3.9.1.2Cross-validation method

The initial data are randomly divided into k mutually exclusive subsets or “folds” in k-fold cross-validation. The denotation is D1, D2, ..., Dk each having a fairly accurate equal size. The training and testing procedures are performed k times. As for the iteration process, i, partition Di is reserved as the test set with the remaining partitions being used together for the training of the model. Let us give further details on this process: in the first iteration, subsets D2, ..., Dk serve as the training set together so that one can obtain a first model (tested on D1). One does the training of the second iteration on subsets D1, D3, ..., Dk with the test being done on D2, and the sequence goes on and on. In this method, we see that each sample is used the same number of times for the training and only once for the testing procedure as opposed to the methods of holdout and random subsampling. The accuracy estimation is the overall number of correct classifications from the k iterations as they are divided by the total number of datasets in the initial data for the classification process. Stratified 10-fold cross-validation is suggested to be employed for the estimation of accuracy in general despite the fact that computation power allows the use of more folds because of its comparatively low bias as well as its variance. In stratified cross-validation, the folds are stratified in order that the class distribution of datasets in each fold will be generally the same as the one in the initial data. Leave-one-out is considered to be a special case of k-fold cross-validation in which k set is arranged in accordance with the number of initial datasets. Only one single sample is left out at a time for the test set. This is how the leave-one-out is termed [26, 27].

The procedural steps for cross-validation method are as follows:

Step (1) k-Fold data are split from the dataset for the test procedure.

Step (2) The dataset is split into k-fold equal number of subsets.
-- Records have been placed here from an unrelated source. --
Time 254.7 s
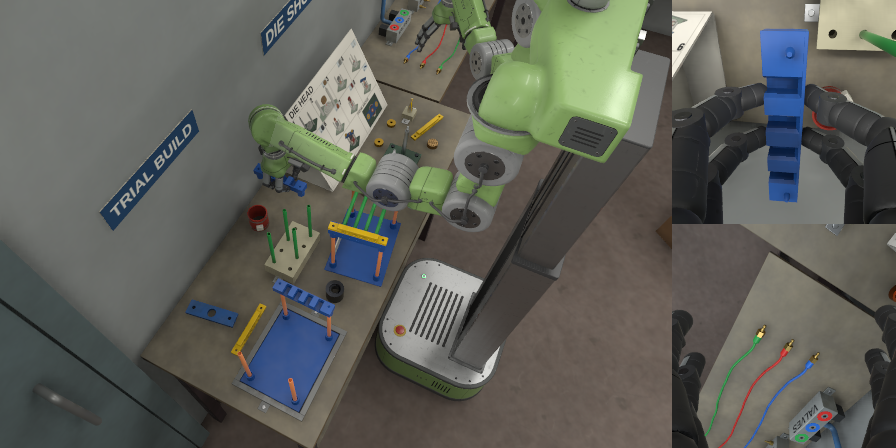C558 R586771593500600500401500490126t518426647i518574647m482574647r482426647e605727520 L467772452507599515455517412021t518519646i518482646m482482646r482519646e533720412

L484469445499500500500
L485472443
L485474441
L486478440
While the k − 1 number of dataset is used for the dataset training procedure, one is excluded from the training procedure so that it can be used for the purposes of testing.

Step (3) The application procedure in Step (2) is iterated k times. In the meantime, the accuracy rates of each application are calculated. By doing the calculation of the accuracy rate average, test accuracy rate is obtained.
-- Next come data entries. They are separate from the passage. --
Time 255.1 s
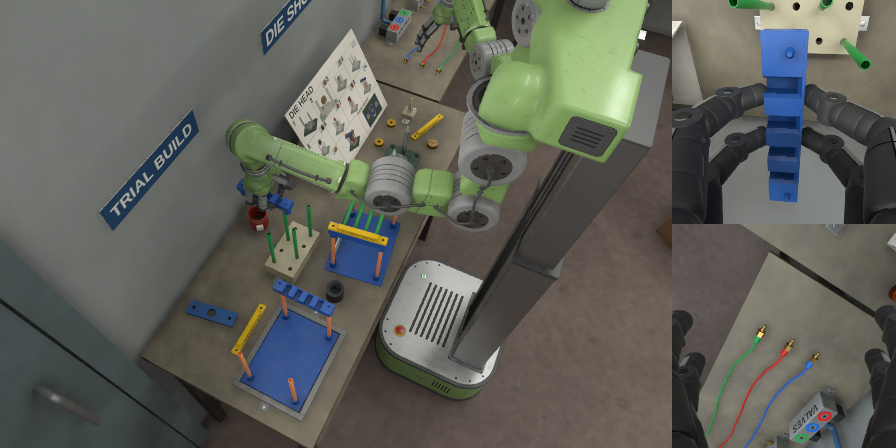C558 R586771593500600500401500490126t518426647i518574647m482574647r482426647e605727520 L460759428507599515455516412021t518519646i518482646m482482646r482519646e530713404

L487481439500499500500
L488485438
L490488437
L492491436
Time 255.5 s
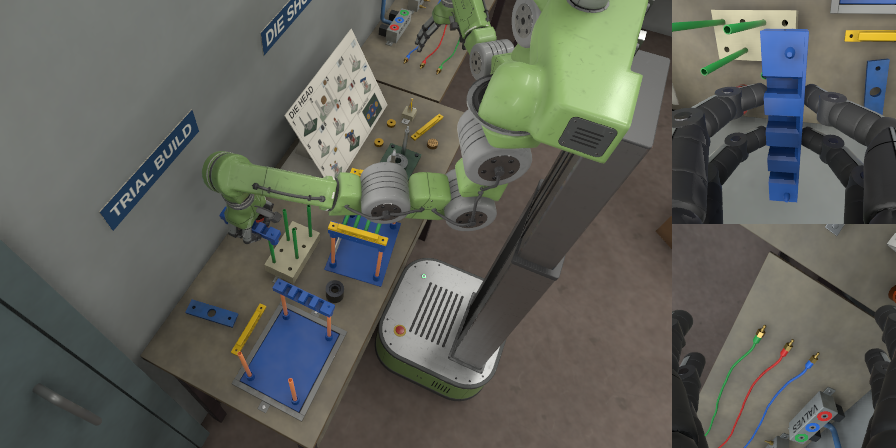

Now, at this point, let us try to understand the application steps of cross-validation method in line with the procedural steps specified earlier.

Example 3.8 Let us get the test accuracy rate of WAIS-R dataset (Table 2.19) by splitting it according to 10-fold cross-validation method through k-NN algorithm.

Step (1) WAIS-R dataset (400 × 21) is split for the 10-fold data test procedure.

Step (2) The dataset is split into k-fold equal number of subsets. While the 10 × (40 × 21) −1 number of dataset is used for the dataset training procedure, one is excluded from the training procedure so that it can be used for the purposes of testing.

Step (3) The application procedure in Step (2) is iterated k = 10 times. In the meantime, the accuracy rates of each application are calculated. The cells marked in dark color in Figure 3.9 are calculated. By calculating the accuracy rate average based on Figure 3.9 ((50% + 51% +42% + ... + 75%)/10), test accuracy rate is obtained. According to k-NN algorithm, the test accuracy rate is obtained as 70.01%.

As shown in Figure 3.9, k = 1, 2,…, 10 steps, 40 × 21 matrix training and test data in each cell are different from one another.